Marvin Dickens (marvindickens@xxxxxxxxxxxxx) wrote:
> On Wednesday 06 April 2005 21:37, Daniel Nilsson wrote:
> > On Wed, Apr 06, 2005 at 08:27:15PM -0400, Marvin Dickens wrote:
> > > The first time I installed gEDA (Two years ago...?...) I had a couple of
> > > problems with dependencies. The majority were related to SuSE distro
> > > centric issues with required gEDA dependencies. So, I fell back on
> > > what I knew would work: Install all dependencies and Geda from source.
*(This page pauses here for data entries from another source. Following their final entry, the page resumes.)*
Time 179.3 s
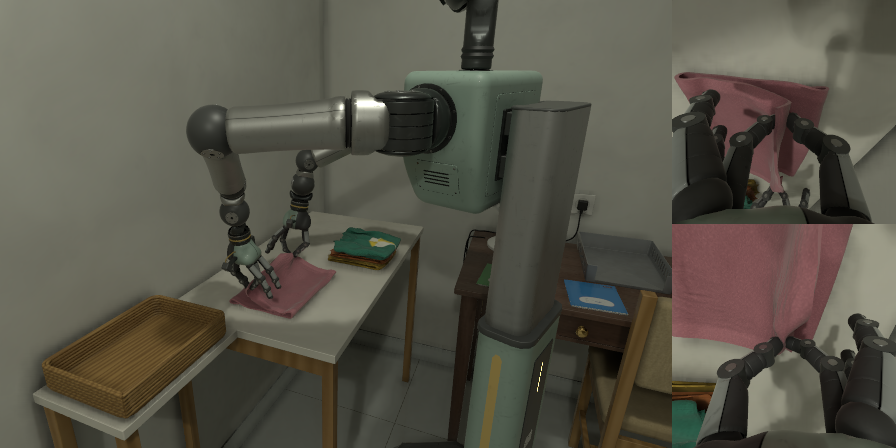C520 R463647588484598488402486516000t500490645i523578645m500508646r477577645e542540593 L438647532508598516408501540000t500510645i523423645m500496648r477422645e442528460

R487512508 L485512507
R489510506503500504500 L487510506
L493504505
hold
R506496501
> > > I've been installing gEDA from source ever since. My complaints regarding
> > > gEDA dependencies are not related to dependency list as specified by
> > > gEDA, but to the one thing every distro is guilty of: Bastardizing
> > > libraries to fit market strategy de jour and/or political statements.  I
> > > say shame on the distro's (Commerical and non-commerical alike).
> >
> > Marvin,
> >
> > This may sounds ignorant, but I don't know what you are referring to
> > here. I used SuSE many years ago myself, but have settled on
> > Debian so maybe I have different experience they you do...
> >
> > How is market strategy related to bastardizing libraries ? I'm not
> > saying it's not related, I just don't understand how it's related...
>
> There are lots of examples. The one that most people can relate to
> is this what both RedHat and SuSE did with CDRecord.
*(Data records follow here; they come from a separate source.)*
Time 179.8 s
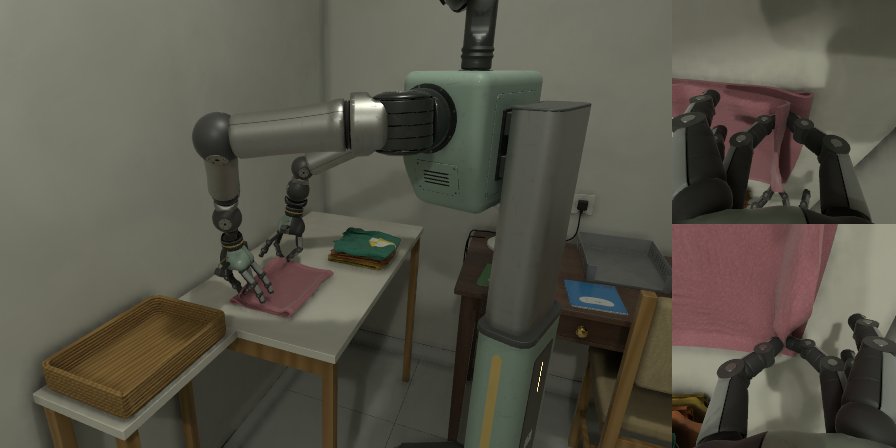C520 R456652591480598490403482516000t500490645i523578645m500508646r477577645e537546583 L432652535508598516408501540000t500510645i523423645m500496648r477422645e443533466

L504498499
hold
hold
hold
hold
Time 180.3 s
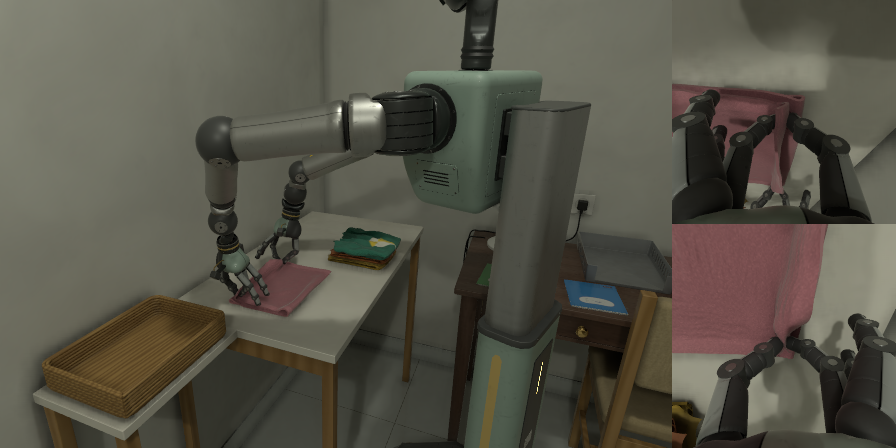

The CDRecord debate is indeed a pretty ugly one, I don't know what RedHat and
SuSE did but as far as I can tell Debian decided to go with the version that
Linus Torvalds "fixed" himself. This after the long debate about kernel APIs
between Linus and Jörg Schilling.

But that's all related to what happened in the Linux kernel API and with
ide-scsi going to the 2.6 Linux kernel, I thought you were talking about
libraries such as glib and gtk+ that gEDA depends upon. I have never heard of
a distribution that would alter these libraries beyond bugfixes to the point
where you were better off compiling your own versions.